Además de defender «la urgencia y necesidad» de la moción de censura, se marcó un brindis al sol al ofrecerse a formar un Gobierno «reducidísimo» para convocar elecciones «libres y con igualdad de oportunidades» antes de fin de año.

Pero apenas fueron unos chispazos propositivos. El resto fue un discurso tremendista: «El peor Gobierno de los últimos 80 años»; «un Gobierno contra el Estado, la nación y el Rey»; «a España solo la salvan los españoles. No nos salvará Bruselas, antes nos salvará Móstoles», en alusión al levantamiento popular en ese pueblo madrileño contra las tropas francesas en la guerra de independencia. Todo ello trufado con terminología 'trumpista' (el virus chino), dureza con la inmigración, ridiculización del cambio climático, críticas al feminismo y hasta reproches al aliño indumentario y la educación de algunos diputados de izquierda.

El debate con el censurado fue tirante pero dentro de los límites de la buena educación y la cortesía parlamentaria, sin algaradas de las respectivas bancadas, que se limitaron a aplaudir a sus líderes. Sánchez puso el acento en que la moción no iba con él porque era «un opa hostil al PP» y lamentó que Abascal echara mano de un mecanismo constitucional para convertir al Congreso en «un gran plató» para su propaganda y para «sembrar el odio entre españoles», análisis reiterado por la mayoría de los oradores.

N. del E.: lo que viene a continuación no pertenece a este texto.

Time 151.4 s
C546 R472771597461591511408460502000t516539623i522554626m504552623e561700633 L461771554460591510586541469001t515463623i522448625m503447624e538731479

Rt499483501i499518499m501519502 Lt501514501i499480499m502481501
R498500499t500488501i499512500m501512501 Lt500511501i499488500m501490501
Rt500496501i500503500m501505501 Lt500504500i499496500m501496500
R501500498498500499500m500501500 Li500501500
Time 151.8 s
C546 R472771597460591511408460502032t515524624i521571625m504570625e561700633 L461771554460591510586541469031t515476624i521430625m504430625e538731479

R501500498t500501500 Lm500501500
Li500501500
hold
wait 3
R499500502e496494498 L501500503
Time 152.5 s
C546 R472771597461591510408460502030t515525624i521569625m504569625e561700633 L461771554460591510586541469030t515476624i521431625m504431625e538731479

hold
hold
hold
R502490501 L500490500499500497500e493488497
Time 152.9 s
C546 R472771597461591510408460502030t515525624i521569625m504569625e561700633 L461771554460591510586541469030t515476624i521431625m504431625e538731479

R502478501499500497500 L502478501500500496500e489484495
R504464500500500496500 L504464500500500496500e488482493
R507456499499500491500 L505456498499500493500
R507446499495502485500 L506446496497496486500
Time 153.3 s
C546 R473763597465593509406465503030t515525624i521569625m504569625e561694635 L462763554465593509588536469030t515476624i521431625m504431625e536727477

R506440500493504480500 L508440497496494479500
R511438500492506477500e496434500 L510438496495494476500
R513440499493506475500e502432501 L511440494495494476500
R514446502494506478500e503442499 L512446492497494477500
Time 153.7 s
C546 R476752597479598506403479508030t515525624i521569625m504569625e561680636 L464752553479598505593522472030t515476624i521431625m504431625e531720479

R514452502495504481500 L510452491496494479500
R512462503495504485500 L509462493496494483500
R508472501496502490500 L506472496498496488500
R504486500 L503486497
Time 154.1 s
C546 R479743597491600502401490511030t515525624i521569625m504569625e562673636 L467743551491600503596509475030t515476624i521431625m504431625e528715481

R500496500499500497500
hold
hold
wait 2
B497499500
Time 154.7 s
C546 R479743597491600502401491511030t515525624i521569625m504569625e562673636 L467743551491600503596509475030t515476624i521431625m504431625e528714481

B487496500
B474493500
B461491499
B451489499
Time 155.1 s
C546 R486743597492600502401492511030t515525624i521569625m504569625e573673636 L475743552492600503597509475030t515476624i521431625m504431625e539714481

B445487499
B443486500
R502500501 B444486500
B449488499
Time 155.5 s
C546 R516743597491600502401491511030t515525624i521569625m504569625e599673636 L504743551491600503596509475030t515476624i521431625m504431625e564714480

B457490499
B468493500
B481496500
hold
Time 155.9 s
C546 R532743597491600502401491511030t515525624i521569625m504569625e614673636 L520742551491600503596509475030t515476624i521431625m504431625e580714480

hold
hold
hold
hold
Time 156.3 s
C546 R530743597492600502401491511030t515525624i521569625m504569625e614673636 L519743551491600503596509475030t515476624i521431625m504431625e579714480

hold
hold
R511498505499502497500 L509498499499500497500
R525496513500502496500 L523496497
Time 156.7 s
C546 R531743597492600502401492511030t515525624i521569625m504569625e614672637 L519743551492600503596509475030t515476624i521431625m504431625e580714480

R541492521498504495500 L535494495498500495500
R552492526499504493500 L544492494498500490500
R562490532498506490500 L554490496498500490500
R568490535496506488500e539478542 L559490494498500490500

Vídeo. Intervención de Íñigo Errejón (Más País). / EP

Pero los momentos más desabridos se vivieron en los debates del líder de Vox con nacionalistas e independentistas, partidos que deberían estar ilegalizados, según Abascal. El portavoz del PNV, Aitor Esteban, despachó su discurso en dos frases y el líder de Vox acusó a los nacionalistas vascos de ser unos «extorsionadores con traje y corbata». Su réplica a EH Bildu consistió en la lectura de los nombres de los más de 850 asesinados por ETA entre aplausos de los diputados ultraderechistas. Al diputado del BNG lo etiquetó con que era un «triste»; equiparó la intervención del representante de Compromís con «un eructo»; diagnosticó que Iñigo Errejón era «víctima de un matón» por Pablo Iglesias; calificó de «lacras» a los soberanistas de JxCat; y tildó de «superman» al republicano Gabriel Rufián.